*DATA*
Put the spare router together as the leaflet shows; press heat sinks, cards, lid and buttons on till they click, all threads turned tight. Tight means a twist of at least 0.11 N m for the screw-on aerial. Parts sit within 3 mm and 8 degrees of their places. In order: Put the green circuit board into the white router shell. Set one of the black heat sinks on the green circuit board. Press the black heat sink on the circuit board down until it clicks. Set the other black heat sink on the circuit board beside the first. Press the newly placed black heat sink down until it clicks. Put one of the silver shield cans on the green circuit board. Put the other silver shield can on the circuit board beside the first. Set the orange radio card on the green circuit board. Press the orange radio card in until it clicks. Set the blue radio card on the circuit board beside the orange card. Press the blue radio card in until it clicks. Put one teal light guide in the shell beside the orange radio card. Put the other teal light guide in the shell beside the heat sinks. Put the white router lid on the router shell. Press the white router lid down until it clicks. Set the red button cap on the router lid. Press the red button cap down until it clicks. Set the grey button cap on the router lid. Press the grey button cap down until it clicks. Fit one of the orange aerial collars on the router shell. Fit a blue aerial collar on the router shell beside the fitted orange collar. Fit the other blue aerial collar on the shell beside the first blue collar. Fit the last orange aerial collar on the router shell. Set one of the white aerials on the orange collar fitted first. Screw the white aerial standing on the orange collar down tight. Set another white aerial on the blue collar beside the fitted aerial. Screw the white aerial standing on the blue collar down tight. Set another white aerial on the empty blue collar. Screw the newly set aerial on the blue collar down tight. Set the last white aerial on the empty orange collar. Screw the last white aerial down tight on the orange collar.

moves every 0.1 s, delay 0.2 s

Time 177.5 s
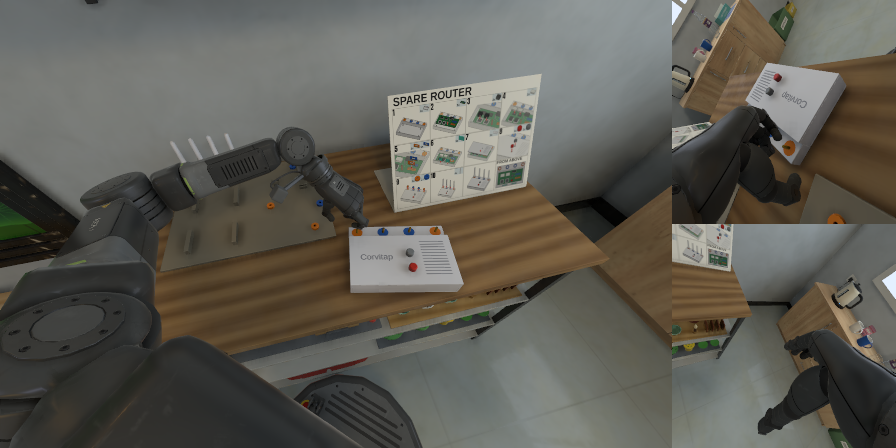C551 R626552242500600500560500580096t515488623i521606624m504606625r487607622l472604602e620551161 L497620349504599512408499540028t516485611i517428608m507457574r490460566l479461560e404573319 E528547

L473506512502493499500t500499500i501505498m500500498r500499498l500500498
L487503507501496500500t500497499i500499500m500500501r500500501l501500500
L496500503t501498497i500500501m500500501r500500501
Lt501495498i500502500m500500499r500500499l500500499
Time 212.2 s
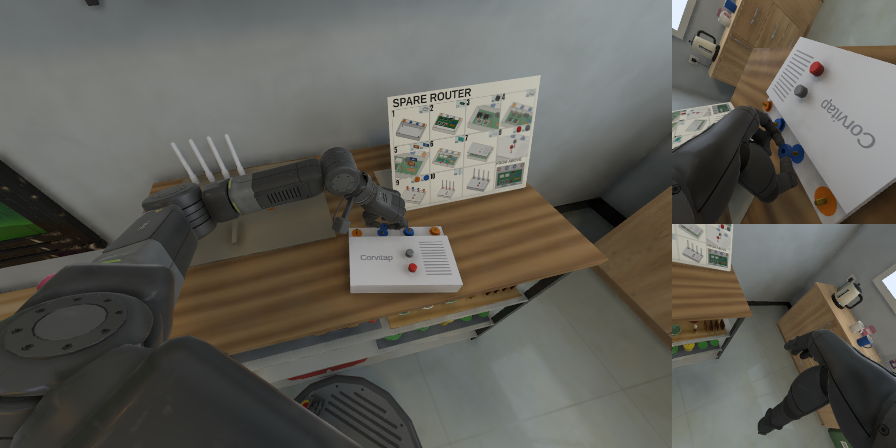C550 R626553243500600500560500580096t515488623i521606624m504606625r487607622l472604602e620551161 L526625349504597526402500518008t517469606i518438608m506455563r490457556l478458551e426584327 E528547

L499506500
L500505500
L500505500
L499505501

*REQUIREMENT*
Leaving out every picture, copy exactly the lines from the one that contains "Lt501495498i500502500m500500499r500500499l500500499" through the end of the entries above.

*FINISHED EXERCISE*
Lt501495498i500502500m500500499r500500499l500500499
Time 212.2 s
C550 R626553243500600500560500580096t515488623i521606624m504606625r487607622l472604602e620551161 L526625349504597526402500518008t517469606i518438608m506455563r490457556l478458551e426584327 E528547

L499506500
L500505500
L500505500
L499505501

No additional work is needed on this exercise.